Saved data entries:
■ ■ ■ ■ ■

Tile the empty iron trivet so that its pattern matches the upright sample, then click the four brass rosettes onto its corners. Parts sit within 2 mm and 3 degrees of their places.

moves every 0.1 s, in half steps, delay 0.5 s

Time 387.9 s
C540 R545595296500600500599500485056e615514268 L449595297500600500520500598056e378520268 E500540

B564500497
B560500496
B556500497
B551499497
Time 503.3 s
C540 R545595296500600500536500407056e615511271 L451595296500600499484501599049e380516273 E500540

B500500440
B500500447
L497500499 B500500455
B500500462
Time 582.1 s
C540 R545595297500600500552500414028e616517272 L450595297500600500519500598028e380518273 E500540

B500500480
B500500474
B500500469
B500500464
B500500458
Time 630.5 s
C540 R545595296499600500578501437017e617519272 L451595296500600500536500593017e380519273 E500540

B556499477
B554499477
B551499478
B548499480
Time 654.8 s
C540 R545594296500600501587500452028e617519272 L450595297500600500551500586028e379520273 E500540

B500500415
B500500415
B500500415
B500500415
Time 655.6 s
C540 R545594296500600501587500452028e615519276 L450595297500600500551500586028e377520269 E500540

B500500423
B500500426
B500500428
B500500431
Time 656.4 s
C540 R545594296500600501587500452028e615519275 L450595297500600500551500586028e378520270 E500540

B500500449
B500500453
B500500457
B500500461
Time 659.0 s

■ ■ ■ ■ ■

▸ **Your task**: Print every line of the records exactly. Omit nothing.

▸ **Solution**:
Tile the empty iron trivet so that its pattern matches the upright sample, then click the four brass rosettes onto its corners. Parts sit within 2 mm and 3 degrees of their places.

moves every 0.1 s, in half steps, delay 0.5 s

Time 387.9 s
C540 R545595296500600500599500485056e615514268 L449595297500600500520500598056e378520268 E500540

B564500497
B560500496
B556500497
B551499497
Time 503.3 s
C540 R545595296500600500536500407056e615511271 L451595296500600499484501599049e380516273 E500540

B500500440
B500500447
L497500499 B500500455
B500500462
Time 582.1 s
C540 R545595297500600500552500414028e616517272 L450595297500600500519500598028e380518273 E500540

B500500480
B500500474
B500500469
B500500464
B500500458
Time 630.5 s
C540 R545595296499600500578501437017e617519272 L451595296500600500536500593017e380519273 E500540

B556499477
B554499477
B551499478
B548499480
Time 654.8 s
C540 R545594296500600501587500452028e617519272 L450595297500600500551500586028e379520273 E500540

B500500415
B500500415
B500500415
B500500415
Time 655.6 s
C540 R545594296500600501587500452028e615519276 L450595297500600500551500586028e377520269 E500540

B500500423
B500500426
B500500428
B500500431
Time 656.4 s
C540 R545594296500600501587500452028e615519275 L450595297500600500551500586028e378520270 E500540

B500500449
B500500453
B500500457
B500500461
Time 659.0 s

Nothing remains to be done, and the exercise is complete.